Hertzfeldt’s early work may have looked crude, but it was actually way more lively and interesting than most of the animation you see in theatres. The big studios spend millions on feature length cartoons with incredible technical polish and zero soul. Hertzfeldt creates his work himself, with his own hands. His simple line drawings are combined with found images that are often blurred and distorted. For his soundtracks he relies on ambient noise and a fair amount of shrieking. But the end result isn’t just funny, it’s disturbing and moving.

The early shorts are all about brutal, absurd situations where people often get hurt really badly. But in recent years Hertzfeldt has added other dimensions to his work. His most recent release, It’s Such a Beautiful Day, is an amazing piece of filmmaking. The crazy horror is still there, but now underlying it is a weird cosmic beauty. With all the terrible trauma we see on the screen, the film has a strange serenity to it. The universe may be a terrifying place, but Hertzfeldt accepts it as it is. And he seems to be saying that we should treasure the stray moments of happiness as they slip through our fingers.

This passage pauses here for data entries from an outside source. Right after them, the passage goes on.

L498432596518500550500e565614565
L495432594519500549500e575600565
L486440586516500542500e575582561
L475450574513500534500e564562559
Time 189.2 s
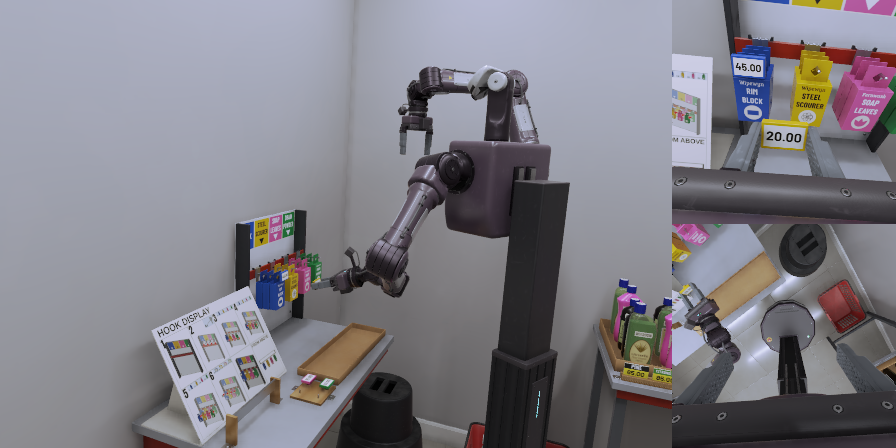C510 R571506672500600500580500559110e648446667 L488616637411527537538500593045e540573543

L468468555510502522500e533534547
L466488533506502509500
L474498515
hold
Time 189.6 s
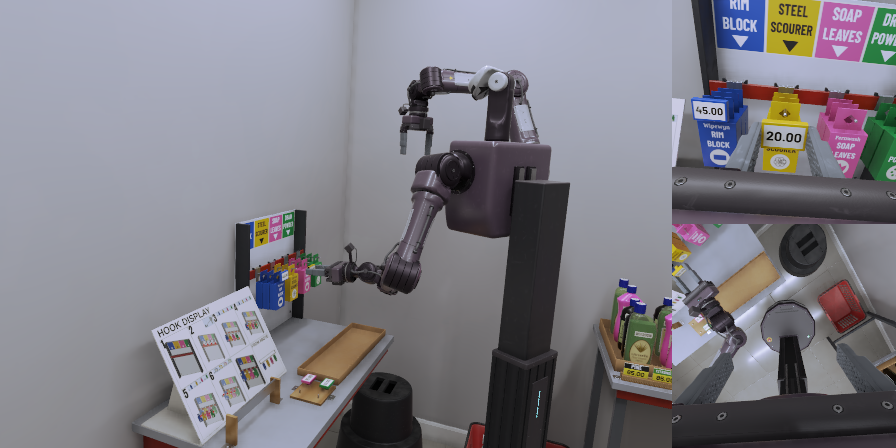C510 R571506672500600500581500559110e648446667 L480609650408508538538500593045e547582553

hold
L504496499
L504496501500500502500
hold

You might think a film that was basically made by one guy would be a thin, minimal affair. But no. Hertzfeldt’s hand-made images vibrate with a crazy, implacable life. Flames leap across the screen. Seagull cries float on the breeze. Windows open up out of the darkness, flicker with distant memories and then close again. Along with the director’s deadpan narration, layers of sound create a dense, sometimes unnerving texture that can be overwhelming. A symphony orchestra plays while noise piles up on top of it, growing louder and louder until you just want it all to stop. And he also layers images over each other, in this case suggesting the way memories pile up in layers, rubbing against one another, slowly growing blurred and faded.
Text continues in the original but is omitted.